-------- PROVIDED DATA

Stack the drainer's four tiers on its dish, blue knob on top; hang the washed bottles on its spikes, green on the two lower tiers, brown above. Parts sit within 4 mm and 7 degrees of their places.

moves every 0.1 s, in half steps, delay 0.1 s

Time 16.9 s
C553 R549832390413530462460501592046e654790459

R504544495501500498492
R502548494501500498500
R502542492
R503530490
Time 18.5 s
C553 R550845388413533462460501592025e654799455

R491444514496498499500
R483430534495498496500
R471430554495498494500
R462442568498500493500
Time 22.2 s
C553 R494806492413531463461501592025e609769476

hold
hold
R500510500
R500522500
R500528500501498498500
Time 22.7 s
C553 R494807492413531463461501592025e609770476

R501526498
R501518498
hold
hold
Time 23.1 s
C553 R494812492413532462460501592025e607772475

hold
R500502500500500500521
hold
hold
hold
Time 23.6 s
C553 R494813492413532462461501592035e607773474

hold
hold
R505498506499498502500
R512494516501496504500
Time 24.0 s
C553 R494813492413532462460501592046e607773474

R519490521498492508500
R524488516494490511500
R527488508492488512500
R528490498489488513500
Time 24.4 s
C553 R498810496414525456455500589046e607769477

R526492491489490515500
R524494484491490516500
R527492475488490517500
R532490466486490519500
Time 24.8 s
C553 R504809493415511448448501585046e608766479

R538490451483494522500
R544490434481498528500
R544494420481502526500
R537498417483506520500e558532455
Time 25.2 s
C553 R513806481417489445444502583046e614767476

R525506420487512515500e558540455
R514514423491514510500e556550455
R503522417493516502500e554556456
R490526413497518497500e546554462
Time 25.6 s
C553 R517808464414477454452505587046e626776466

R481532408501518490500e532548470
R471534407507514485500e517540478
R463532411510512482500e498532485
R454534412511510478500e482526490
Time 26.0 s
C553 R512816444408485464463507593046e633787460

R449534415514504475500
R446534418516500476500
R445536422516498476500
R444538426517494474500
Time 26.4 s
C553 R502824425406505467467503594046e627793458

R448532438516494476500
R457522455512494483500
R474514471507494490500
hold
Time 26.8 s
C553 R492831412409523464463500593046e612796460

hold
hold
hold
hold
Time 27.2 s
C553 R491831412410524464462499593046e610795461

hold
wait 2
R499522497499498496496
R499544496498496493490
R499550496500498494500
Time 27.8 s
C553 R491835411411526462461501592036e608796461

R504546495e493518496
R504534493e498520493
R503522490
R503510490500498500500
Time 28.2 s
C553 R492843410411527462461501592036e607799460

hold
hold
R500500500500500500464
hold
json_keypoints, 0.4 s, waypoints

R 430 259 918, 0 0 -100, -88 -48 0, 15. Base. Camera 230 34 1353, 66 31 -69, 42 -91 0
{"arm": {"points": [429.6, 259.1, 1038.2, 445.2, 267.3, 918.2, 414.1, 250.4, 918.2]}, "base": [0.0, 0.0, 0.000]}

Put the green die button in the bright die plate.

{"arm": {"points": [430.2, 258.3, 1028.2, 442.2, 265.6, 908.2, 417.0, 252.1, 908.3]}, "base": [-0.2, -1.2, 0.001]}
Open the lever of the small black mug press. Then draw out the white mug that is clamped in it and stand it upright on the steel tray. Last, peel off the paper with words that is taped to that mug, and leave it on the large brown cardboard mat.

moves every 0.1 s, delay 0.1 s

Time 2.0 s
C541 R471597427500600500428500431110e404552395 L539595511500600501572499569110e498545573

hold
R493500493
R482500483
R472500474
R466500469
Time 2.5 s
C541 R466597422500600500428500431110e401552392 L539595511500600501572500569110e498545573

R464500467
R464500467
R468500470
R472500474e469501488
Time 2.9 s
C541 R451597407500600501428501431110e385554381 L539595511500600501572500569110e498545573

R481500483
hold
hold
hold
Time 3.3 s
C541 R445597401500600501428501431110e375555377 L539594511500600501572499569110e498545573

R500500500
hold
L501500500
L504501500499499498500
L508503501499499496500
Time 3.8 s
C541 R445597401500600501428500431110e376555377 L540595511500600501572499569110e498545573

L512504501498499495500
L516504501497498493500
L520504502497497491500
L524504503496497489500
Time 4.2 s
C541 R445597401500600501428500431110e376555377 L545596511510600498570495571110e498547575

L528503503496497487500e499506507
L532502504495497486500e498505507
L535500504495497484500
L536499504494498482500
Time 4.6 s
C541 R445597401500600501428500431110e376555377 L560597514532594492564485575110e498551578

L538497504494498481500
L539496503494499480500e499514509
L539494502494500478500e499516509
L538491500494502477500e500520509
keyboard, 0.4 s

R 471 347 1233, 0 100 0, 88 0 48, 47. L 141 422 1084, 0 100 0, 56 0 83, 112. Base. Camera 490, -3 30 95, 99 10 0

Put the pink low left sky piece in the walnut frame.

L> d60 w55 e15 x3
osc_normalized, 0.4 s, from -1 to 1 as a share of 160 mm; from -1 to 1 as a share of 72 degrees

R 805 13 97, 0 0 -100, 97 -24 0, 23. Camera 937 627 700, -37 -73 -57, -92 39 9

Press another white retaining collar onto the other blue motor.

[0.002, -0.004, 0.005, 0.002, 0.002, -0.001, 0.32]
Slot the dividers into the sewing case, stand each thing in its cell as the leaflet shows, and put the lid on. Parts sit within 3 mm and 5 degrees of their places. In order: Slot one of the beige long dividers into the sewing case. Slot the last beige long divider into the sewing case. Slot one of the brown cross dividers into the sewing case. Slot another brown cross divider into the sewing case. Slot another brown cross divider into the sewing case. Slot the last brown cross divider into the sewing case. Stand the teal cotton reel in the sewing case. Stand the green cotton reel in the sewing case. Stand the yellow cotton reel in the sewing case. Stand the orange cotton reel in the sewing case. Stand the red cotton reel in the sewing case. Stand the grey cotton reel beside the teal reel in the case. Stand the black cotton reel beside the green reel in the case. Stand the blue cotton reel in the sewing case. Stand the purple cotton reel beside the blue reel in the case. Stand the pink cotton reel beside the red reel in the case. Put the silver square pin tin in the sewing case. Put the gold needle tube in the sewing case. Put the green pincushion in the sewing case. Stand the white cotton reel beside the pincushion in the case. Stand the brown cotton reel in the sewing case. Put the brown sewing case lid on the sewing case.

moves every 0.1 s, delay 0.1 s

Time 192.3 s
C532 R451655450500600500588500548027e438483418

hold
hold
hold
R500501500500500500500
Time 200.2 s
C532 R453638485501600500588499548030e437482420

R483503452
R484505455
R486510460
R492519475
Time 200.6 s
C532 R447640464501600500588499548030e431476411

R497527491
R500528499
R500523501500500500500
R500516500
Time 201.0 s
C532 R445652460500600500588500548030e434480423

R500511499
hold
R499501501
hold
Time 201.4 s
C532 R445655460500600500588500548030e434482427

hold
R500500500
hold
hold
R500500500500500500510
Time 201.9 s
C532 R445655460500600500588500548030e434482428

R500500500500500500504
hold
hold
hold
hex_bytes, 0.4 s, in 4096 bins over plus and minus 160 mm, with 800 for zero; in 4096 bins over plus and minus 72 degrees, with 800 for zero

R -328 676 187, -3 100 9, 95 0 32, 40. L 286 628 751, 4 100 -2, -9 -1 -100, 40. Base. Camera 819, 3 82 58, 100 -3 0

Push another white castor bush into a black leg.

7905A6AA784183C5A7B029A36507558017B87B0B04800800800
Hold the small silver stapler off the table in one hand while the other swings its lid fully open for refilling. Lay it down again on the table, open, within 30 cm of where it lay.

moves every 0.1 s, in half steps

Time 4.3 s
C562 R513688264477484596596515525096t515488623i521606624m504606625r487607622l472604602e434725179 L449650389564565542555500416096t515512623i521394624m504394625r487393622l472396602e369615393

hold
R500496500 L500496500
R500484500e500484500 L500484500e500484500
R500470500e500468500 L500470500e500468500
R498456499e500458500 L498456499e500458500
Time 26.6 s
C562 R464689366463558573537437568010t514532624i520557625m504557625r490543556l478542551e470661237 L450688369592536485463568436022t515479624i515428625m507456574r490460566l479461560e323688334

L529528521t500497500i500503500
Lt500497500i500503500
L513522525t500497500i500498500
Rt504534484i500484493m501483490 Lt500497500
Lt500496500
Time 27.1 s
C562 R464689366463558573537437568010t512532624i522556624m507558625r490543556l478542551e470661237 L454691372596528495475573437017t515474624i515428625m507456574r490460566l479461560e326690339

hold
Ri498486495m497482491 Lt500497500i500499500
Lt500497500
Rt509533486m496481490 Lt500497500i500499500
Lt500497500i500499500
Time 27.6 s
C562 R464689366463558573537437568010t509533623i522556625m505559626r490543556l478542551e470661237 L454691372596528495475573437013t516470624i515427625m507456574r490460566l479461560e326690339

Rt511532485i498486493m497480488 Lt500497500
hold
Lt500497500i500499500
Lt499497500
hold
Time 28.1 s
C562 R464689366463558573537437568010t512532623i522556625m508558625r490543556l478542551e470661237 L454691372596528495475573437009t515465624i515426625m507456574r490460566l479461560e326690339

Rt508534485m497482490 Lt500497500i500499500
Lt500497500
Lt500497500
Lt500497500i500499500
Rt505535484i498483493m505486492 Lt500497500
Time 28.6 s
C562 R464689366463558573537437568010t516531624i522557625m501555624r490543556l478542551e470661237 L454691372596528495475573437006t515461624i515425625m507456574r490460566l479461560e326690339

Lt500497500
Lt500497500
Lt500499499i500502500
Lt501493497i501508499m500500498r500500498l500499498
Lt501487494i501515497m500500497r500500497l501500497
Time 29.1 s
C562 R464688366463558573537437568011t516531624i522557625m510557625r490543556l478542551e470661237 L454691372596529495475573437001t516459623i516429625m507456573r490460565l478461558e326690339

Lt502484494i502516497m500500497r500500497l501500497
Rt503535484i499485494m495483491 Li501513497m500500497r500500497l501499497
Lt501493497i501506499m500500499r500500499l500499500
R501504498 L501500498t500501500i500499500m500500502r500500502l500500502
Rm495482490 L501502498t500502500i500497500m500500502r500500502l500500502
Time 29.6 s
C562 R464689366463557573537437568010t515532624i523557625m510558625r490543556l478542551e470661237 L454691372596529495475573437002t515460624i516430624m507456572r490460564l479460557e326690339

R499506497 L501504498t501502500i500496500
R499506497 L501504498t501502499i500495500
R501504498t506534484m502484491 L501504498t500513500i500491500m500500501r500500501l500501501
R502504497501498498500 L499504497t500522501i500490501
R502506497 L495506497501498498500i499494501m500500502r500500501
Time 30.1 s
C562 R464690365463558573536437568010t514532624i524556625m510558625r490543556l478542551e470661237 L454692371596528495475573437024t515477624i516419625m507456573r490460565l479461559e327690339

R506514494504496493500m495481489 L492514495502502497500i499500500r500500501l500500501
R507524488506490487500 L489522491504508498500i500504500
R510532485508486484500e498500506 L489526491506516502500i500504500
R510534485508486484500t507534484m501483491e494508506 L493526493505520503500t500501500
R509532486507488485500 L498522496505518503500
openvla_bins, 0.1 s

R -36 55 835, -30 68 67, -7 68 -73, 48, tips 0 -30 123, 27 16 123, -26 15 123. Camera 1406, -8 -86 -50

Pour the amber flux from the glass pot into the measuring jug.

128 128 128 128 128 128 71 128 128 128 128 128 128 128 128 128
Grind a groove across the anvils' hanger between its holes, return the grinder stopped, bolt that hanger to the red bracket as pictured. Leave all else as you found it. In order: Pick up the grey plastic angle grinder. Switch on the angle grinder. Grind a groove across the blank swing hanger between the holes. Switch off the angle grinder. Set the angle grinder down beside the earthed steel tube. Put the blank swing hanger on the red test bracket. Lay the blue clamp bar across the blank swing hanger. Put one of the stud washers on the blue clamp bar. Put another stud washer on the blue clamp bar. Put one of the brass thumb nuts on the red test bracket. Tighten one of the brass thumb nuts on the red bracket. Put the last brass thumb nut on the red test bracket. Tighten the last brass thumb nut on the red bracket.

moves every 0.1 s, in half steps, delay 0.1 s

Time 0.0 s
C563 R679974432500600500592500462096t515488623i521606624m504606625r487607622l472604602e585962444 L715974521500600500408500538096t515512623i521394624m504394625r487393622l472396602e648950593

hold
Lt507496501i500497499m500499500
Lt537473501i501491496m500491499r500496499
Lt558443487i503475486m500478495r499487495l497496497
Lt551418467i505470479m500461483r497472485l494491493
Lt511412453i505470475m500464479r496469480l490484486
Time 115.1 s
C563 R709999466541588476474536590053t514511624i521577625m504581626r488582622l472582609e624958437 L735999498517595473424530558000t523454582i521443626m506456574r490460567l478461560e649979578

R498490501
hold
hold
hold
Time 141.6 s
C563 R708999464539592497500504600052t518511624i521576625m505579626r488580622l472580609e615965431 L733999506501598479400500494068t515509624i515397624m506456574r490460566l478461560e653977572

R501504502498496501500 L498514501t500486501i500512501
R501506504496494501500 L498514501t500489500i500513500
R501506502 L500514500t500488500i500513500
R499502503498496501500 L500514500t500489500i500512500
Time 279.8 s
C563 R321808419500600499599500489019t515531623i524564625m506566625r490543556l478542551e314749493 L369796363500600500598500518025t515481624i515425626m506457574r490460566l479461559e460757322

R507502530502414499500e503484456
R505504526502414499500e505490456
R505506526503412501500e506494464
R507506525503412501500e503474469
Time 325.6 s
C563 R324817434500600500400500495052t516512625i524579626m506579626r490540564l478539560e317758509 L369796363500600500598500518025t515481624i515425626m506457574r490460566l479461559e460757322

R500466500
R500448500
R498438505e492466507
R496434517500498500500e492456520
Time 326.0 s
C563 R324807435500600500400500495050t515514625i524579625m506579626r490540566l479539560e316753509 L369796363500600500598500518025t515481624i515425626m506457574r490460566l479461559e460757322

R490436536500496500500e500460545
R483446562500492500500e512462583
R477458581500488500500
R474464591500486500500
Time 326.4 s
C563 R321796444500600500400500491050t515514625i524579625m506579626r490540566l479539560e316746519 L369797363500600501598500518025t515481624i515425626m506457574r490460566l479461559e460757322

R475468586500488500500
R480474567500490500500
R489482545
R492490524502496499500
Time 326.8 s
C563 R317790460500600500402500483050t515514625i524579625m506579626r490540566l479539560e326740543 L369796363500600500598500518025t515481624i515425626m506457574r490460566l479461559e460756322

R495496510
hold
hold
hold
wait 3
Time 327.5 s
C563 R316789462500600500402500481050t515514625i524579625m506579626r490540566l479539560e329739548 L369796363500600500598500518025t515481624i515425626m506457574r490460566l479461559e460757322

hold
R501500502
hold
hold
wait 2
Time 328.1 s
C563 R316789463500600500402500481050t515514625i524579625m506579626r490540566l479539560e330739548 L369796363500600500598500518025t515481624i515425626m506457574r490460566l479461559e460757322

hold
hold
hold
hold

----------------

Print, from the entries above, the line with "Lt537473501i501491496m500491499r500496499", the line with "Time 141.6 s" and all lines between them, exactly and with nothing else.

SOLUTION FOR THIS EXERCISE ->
Lt537473501i501491496m500491499r500496499
Lt558443487i503475486m500478495r499487495l497496497
Lt551418467i505470479m500461483r497472485l494491493
Lt511412453i505470475m500464479r496469480l490484486
Time 115.1 s
C563 R709999466541588476474536590053t514511624i521577625m504581626r488582622l472582609e624958437 L735999498517595473424530558000t523454582i521443626m506456574r490460567l478461560e649979578

R498490501
hold
hold
hold
Time 141.6 s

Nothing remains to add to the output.